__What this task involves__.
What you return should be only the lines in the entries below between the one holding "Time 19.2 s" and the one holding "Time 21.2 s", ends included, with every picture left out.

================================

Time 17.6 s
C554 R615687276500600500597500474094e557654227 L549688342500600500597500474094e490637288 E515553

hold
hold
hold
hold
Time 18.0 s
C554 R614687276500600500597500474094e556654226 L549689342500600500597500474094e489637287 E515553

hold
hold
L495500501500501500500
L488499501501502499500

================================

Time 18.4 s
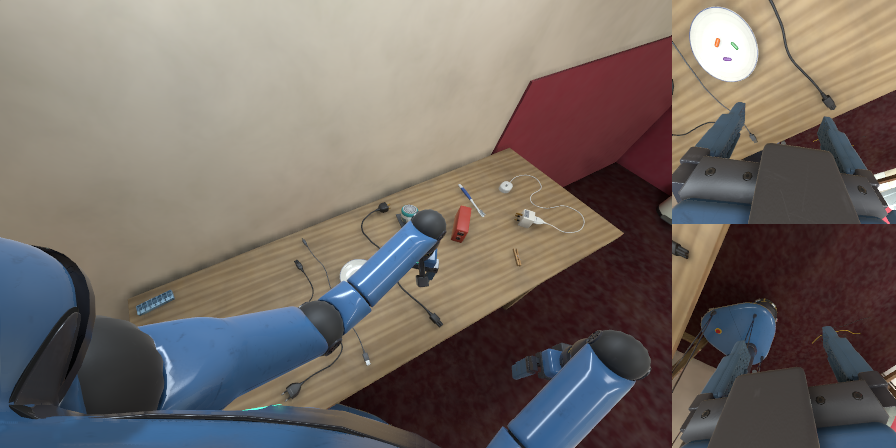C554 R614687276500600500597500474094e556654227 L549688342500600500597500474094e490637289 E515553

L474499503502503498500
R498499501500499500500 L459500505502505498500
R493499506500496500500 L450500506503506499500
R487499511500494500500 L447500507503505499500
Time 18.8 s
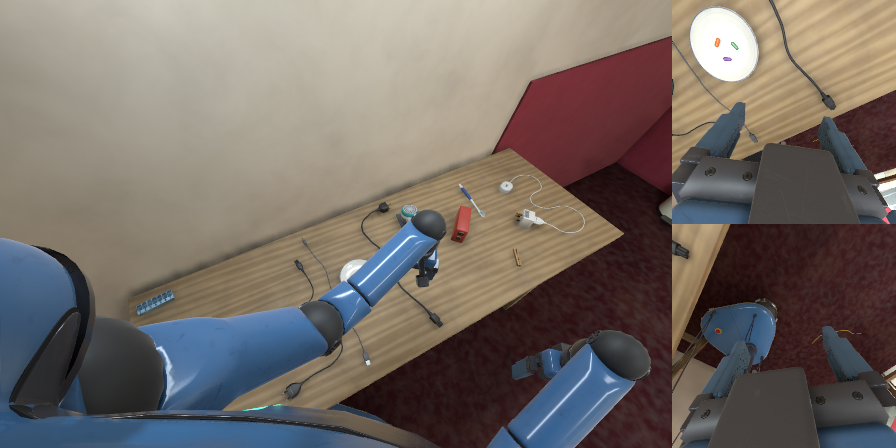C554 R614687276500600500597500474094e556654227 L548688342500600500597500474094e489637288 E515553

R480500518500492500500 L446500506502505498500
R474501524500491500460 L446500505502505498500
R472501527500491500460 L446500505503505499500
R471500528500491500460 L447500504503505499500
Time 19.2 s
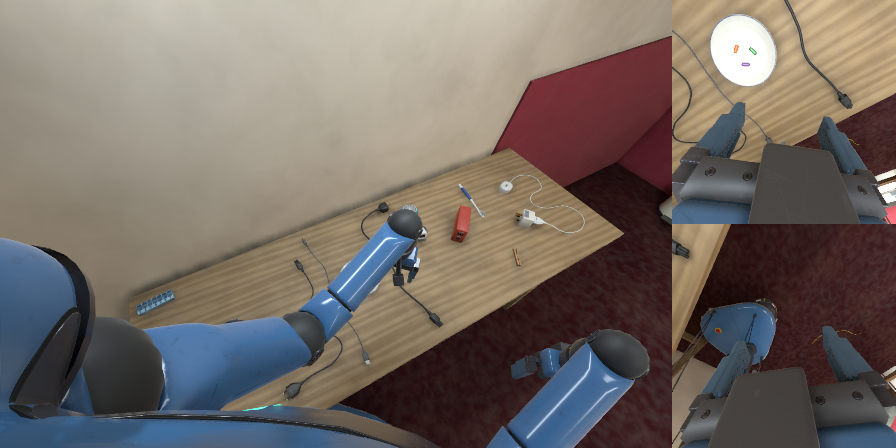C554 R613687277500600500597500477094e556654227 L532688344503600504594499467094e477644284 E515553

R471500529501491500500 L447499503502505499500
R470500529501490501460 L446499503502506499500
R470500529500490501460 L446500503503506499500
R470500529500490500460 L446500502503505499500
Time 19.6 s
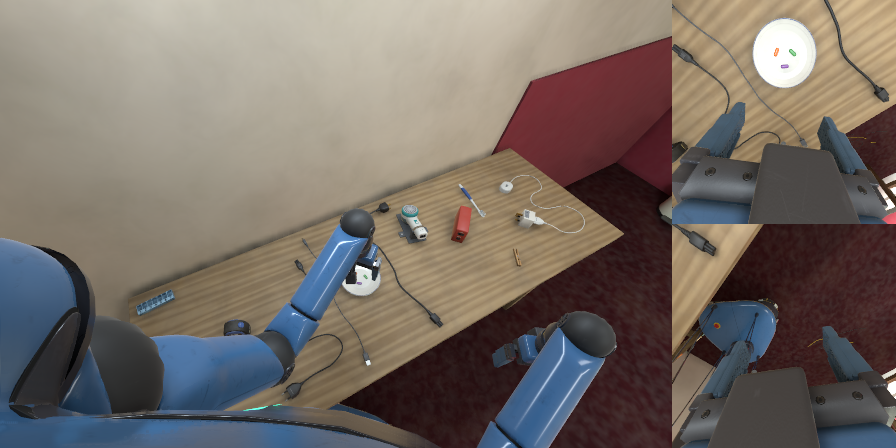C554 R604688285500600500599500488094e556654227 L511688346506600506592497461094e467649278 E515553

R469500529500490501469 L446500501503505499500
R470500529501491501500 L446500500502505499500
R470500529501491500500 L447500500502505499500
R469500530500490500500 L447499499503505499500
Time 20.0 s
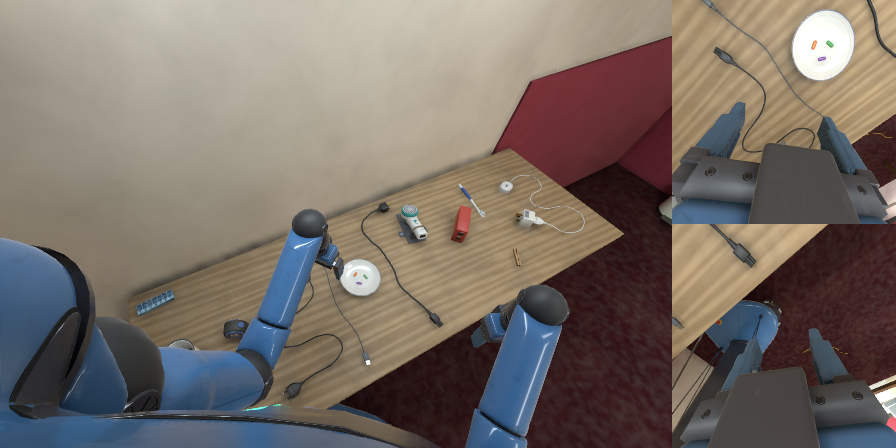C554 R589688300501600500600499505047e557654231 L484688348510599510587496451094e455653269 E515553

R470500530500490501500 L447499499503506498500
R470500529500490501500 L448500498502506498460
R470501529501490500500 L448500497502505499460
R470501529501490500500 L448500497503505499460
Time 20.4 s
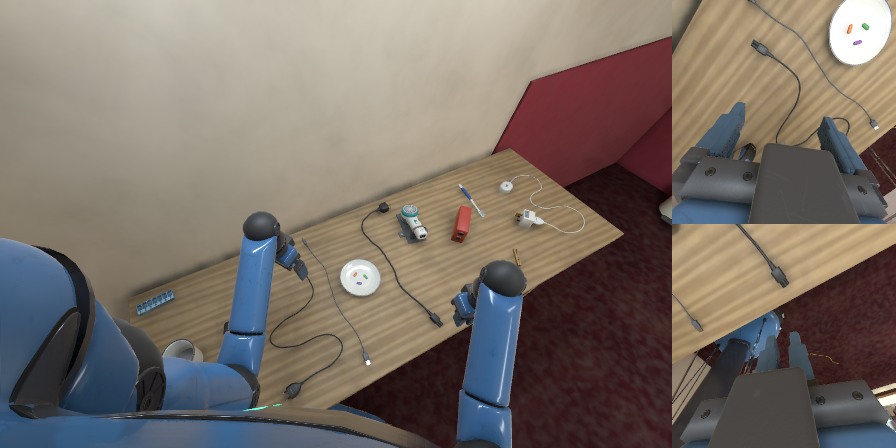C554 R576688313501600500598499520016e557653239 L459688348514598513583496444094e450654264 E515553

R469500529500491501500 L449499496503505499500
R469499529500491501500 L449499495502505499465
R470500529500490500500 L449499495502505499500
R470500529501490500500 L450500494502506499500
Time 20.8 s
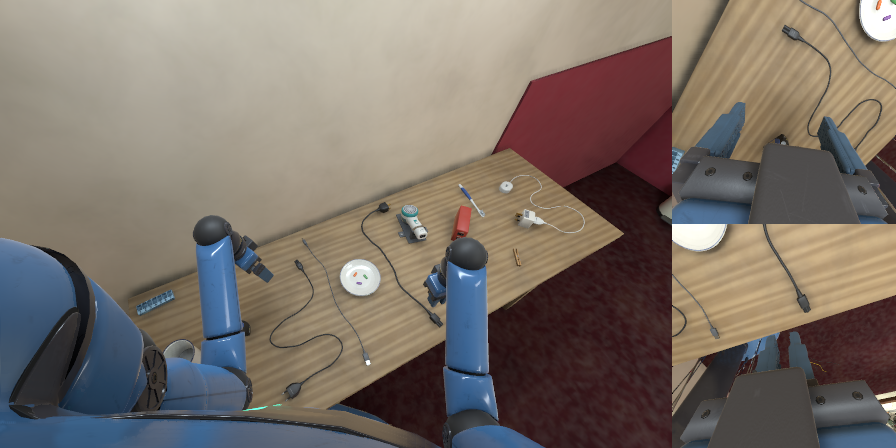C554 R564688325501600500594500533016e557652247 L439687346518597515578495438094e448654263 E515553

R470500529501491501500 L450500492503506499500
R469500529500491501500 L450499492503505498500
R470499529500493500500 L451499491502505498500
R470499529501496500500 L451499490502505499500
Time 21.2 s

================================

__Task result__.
Time 19.2 s
C554 R613687277500600500597500477094e556654227 L532688344503600504594499467094e477644284 E515553

R471500529501491500500 L447499503502505499500
R470500529501490501460 L446499503502506499500
R470500529500490501460 L446500503503506499500
R470500529500490500460 L446500502503505499500
Time 19.6 s
C554 R604688285500600500599500488094e556654227 L511688346506600506592497461094e467649278 E515553

R469500529500490501469 L446500501503505499500
R470500529501491501500 L446500500502505499500
R470500529501491500500 L447500500502505499500
R469500530500490500500 L447499499503505499500
Time 20.0 s
C554 R589688300501600500600499505047e557654231 L484688348510599510587496451094e455653269 E515553

R470500530500490501500 L447499499503506498500
R470500529500490501500 L448500498502506498460
R470501529501490500500 L448500497502505499460
R470501529501490500500 L448500497503505499460
Time 20.4 s
C554 R576688313501600500598499520016e557653239 L459688348514598513583496444094e450654264 E515553

R469500529500491501500 L449499496503505499500
R469499529500491501500 L449499495502505499465
R470500529500490500500 L449499495502505499500
R470500529501490500500 L450500494502506499500
Time 20.8 s
C554 R564688325501600500594500533016e557652247 L439687346518597515578495438094e448654263 E515553

R470500529501491501500 L450500492503506499500
R469500529500491501500 L450499492503505498500
R470499529500493500500 L451499491502505498500
R470499529501496500500 L451499490502505499500
Time 21.2 s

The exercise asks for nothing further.